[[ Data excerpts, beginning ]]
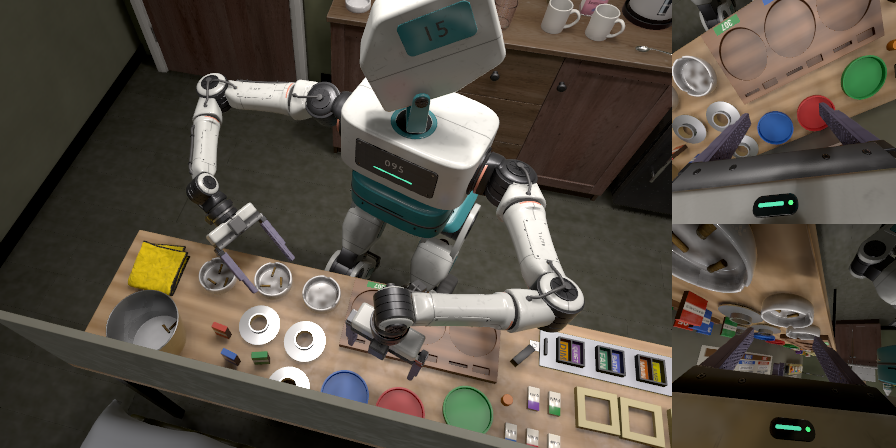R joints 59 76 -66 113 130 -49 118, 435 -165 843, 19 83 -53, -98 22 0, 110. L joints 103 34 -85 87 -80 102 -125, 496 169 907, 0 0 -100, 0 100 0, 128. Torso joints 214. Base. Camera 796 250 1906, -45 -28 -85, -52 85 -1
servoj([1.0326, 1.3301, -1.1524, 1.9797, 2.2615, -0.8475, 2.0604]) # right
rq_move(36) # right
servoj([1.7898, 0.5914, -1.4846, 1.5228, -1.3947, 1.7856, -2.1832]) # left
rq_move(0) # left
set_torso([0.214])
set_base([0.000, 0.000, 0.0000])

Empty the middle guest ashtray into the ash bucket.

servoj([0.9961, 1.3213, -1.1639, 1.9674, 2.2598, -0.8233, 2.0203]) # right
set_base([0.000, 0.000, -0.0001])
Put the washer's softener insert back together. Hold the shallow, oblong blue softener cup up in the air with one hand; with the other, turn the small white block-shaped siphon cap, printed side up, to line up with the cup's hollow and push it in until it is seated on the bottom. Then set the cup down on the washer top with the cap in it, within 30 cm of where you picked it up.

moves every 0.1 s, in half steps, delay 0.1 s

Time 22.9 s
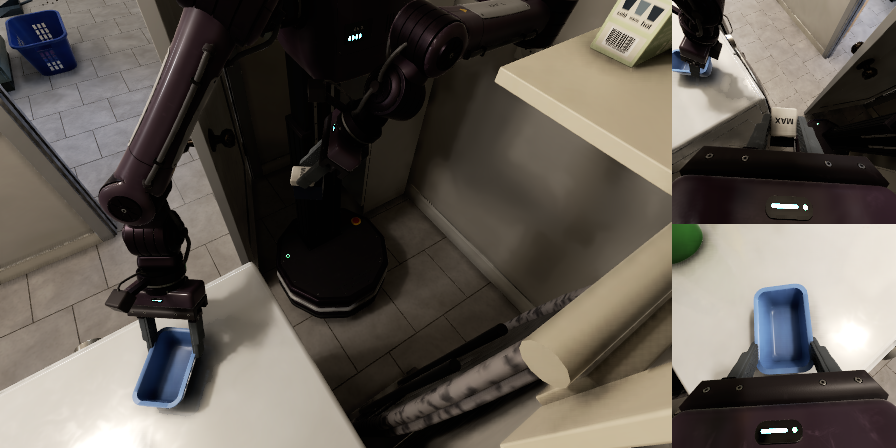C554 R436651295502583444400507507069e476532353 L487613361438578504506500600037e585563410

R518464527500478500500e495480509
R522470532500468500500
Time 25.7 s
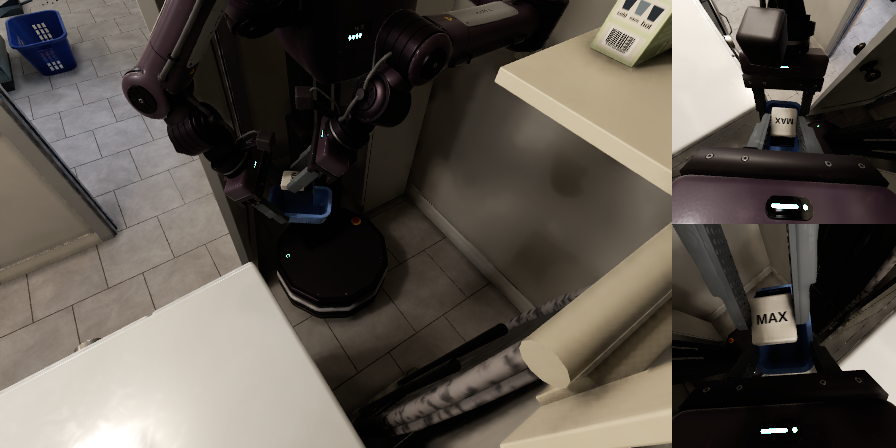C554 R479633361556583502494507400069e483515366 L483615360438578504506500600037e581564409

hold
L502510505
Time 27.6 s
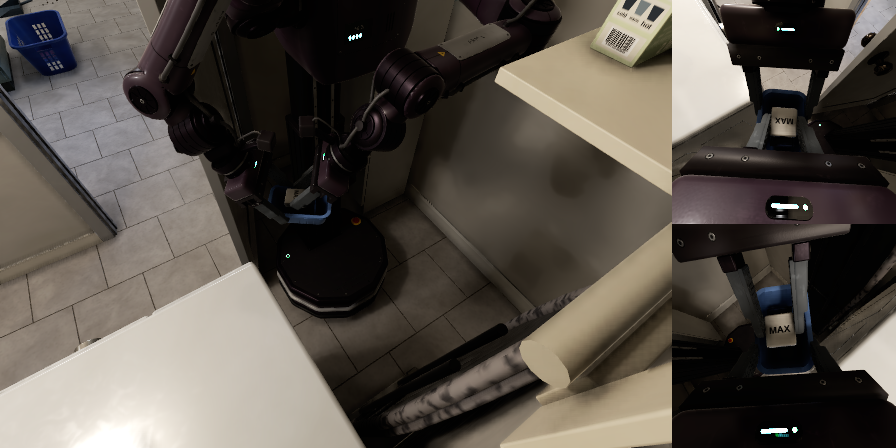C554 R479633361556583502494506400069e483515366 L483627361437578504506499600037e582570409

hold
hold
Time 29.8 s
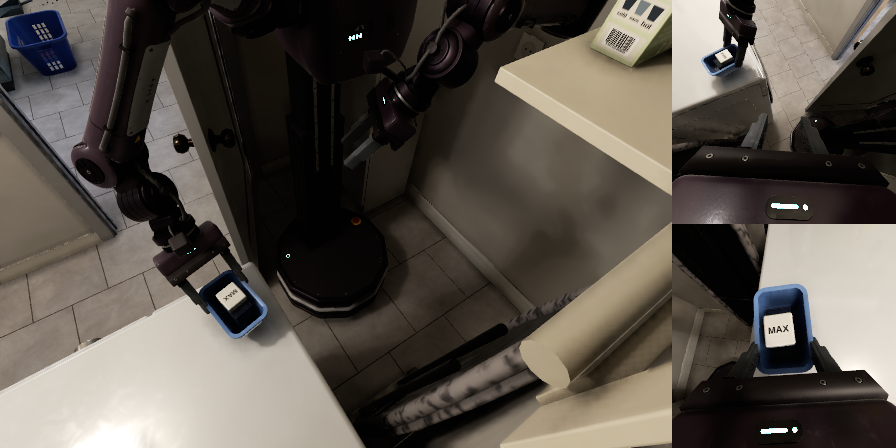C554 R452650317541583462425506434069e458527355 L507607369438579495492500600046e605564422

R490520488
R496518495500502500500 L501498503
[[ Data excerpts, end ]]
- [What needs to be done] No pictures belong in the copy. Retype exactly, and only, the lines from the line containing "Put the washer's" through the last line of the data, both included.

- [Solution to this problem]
Put the washer's softener insert back together. Hold the shallow, oblong blue softener cup up in the air with one hand; with the other, turn the small white block-shaped siphon cap, printed side up, to line up with the cup's hollow and push it in until it is seated on the bottom. Then set the cup down on the washer top with the cap in it, within 30 cm of where you picked it up.

moves every 0.1 s, in half steps, delay 0.1 s

Time 22.9 s
C554 R436651295502583444400507507069e476532353 L487613361438578504506500600037e585563410

R518464527500478500500e495480509
R522470532500468500500
Time 25.7 s
C554 R479633361556583502494507400069e483515366 L483615360438578504506500600037e581564409

hold
L502510505
Time 27.6 s
C554 R479633361556583502494506400069e483515366 L483627361437578504506499600037e582570409

hold
hold
Time 29.8 s
C554 R452650317541583462425506434069e458527355 L507607369438579495492500600046e605564422

R490520488
R496518495500502500500 L501498503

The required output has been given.